La réception est intervenue le 24 juin 2022, avec des réserves.
M. et Mme [Y] ont fait établir un procès-verbal de constat de ces désordres et non conformités par acte de commissaire de justice du 27 juillet 2022.
Les réserves n’ayant pas été levées, M. et Mme [Y] ont saisi leur protection juridique, laquelle a mandaté le cabinet Stelliant pour l’organisation d’une expertise amiable. Aux termes d’un rapport du 23 avril 2024, l’expert amiable a relevé des non-conformités, notamment un défaut d’implantation de l’ilot de cuisine et des défauts d’éclairage.
Par courrier du 13 juillet 2022, Mme [C] a informé M. et Mme [Y] qu’elle mettait fin à sa mission.

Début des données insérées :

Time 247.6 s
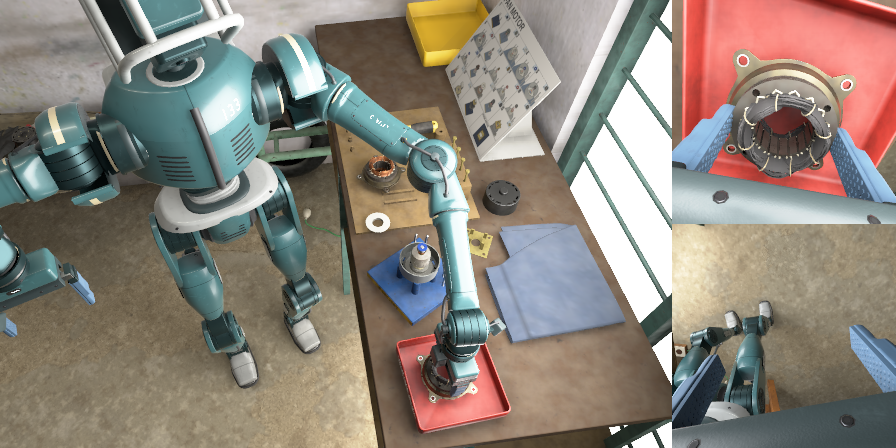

Les démarches amiables initiées par M. et Mme [Y] afin de parvenir à la résolution amiable du litige n’ont pas abouti.
*
C’est dans ce contexte que, par actes de commissaire de justice du 16 et 23 septembre 2024, M. et Mme [Y] ont fait assigner Mme [C], entrepreneur individuel exerçant sous la dénomination [T] [L], et son assureur, la société Euromaf Assurance des Ingénieurs et Architectes Européens, devant le président du tribunal judiciaire d’Angers statuant en référé, sur le fondement des dispositions des articles 145 et 835 du code de procédure civile, aux fins de voir:
— ordonner une mesure d’expertise judiciaire ;
— condamner in solidum Mme [C] et son assureur à leur payer la somme de 15.500 euros à titre de provision à valoir sur l’indemnisation de leur entier préjudice ;
— condamner in solidum Mme [C] et son assureur à leur payer la somme de 3.000 euros en application de l’article 700 du code de procédure civile ;
— condamner in solidum Mme [C] et son assureur aux entiers dépens.
Par voie de conclusions n°3, M. et Mme [Y] demandent au juge de céans de débouter Mme [C] de sa demande de délocalisation et de renvoi de l’affaire devant le tribunal judiciaire de Nantes, de se déclarer compétent pour connaître des demandes qu’ils formulent et réitèrent leurs demandes introductives d’instance.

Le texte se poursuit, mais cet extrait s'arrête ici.